W reakcji na wypowiedzi premiera konferencję zwołał wicepremier Giertych. Odczytując treść swojego wystąpienia podczas spotkania unijnych ministrów edukacji w Heidelbergu, pytał premiera, "za które dokładnie zdanie, za który pogląd, za jakie przekonanie" otrzymał reprymendę. Według niego, akurat to spotkanie było miejscem, gdzie można było swoje zdanie przedstawić. - Tematyka spotkania dotyczyła moich kompetencji w ramach rządu, więc było to stanowisko rządu. Swoich poglądów nigdy nie ukrywałem. Nikt nie ma prawa być nimi zaskoczony - mówił Giertych. Wicepremier tłumaczył też, że jego wystąpienie było konsultowane w Komitecie Europejskim Rady Ministrów. Premier Jarosław Kaczyński zwrócił natomiast uwagę, że zastrzeżenia do niego zgłosił Komitet Integracji Europejskiej, więc żadne uzgodnienie nie nastąpiło. W ubiegłą sobotę Giertych zaapelował do premiera o przedstawienie stanowiska polskiego rządu w sprawie propagowania homoseksualizmu i aborcji.
Koalicja trwa
Kolejne przepychanki między koalicjantami stawiają stan koalicji pod znakiem zapytania. Według premiera Kaczyńskiego, Roman Giertych swoimi wypowiedziami nie przekroczył jednak pewnej granicy, której pokonanie oznaczałoby jego odejście z rządu, co skutkowałoby zerwaniem koalicji. - Oczywiście, jest taka granica, której przekroczenie będzie oznaczało zerwanie koalicji, ale ta granica w tym wypadku nie została jeszcze przekroczona - mówił premier. Nie odpowiedział jednak na pytanie, co takiego musiałby zrobić Roman Giertych, by cierpliwość szefa rządu sięgnęła granic.

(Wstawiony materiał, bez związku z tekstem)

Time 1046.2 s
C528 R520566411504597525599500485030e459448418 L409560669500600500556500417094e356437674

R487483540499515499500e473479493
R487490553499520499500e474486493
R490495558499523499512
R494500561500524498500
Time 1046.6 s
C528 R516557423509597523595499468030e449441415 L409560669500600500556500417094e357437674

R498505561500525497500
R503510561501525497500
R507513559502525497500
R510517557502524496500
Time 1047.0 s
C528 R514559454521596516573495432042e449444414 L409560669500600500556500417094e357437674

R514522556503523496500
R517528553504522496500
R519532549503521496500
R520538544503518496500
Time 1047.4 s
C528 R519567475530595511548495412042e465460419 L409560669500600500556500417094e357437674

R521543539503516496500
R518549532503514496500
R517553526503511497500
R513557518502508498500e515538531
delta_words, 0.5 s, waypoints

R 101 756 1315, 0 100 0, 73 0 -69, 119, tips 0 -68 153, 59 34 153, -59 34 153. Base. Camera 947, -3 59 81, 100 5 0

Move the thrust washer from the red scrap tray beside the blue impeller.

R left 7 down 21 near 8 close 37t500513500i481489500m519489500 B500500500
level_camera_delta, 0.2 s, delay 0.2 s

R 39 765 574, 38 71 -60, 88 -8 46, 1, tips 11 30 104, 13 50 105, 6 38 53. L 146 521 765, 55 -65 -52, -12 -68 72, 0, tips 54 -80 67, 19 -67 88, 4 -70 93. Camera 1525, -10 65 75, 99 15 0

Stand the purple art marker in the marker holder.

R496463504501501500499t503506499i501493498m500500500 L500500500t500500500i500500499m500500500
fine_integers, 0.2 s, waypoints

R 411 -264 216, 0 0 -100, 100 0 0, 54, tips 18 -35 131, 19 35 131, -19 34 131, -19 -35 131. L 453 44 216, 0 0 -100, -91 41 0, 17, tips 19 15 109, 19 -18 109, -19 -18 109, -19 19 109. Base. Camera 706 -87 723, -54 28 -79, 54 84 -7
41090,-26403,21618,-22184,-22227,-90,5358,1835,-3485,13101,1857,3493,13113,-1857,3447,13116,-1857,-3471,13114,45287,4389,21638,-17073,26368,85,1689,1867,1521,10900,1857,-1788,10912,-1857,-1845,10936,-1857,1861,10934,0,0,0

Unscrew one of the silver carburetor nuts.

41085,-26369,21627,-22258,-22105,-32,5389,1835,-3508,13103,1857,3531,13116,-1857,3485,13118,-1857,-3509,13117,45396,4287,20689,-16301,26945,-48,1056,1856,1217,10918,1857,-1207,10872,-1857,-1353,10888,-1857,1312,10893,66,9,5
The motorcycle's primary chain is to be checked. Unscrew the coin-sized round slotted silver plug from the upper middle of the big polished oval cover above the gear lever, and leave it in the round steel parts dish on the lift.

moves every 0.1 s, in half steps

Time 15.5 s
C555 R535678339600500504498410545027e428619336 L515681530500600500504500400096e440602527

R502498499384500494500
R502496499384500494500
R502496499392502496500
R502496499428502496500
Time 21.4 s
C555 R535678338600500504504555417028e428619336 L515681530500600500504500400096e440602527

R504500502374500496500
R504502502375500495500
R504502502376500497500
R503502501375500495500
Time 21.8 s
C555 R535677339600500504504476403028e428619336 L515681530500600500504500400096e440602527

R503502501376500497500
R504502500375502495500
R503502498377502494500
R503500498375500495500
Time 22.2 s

Według Romana Giertycha, nie ma zagrożenia dla koalicji, lecz jest spór w odniesieniu do poglądów dotyczących "pewnych spraw". - Spory w ramach koalicji są standardem we wszystkich krajach. Gdybyśmy z premierem mieli jedno zdanie we wszystkich sprawach, to stworzylibyśmy jedną partię - mówił wicepremier. Jednocześnie podtrzymał, że poglądów w kwestii życia i propagowania homoseksualizmu jego ugrupowanie nie zmieni.
Jaki zapis w Konstytucji
Dymisji Giertycha domaga się koalicja Lewica i Demokraci, która wystąpienie ministra edukacji w Heidelbergu uznała za "skandaliczny incydent". SLD chce natomiast przeprowadzenia referendum, jeśli większości parlamentarnej uda się zmienić Konstytucję w kwestii ochrony życia człowieka od momentu poczęcia. W ostatni piątek sejmowa komisja nadzwyczajna do zmian w Konstytucji poparła poprawkę zmieniającą art. 30 Konstytucji. Mówi ona o ochronie godności człowieka z dopisaniem słów "od chwili poczęcia". Według premiera Jarosława Kaczyńskiego, klub parlamentarny PiS tę poprawkę poprze. Inną sprawą jest jednak to, czy znajdzie się sejmowa większość dla jej poparcia i ilu posłów zagłosuje za wnioskiem mniejszości, w którym postulowana jest zmiana art. 38. Do zmiany Konstytucji potrzebne jest 307 głosów "za".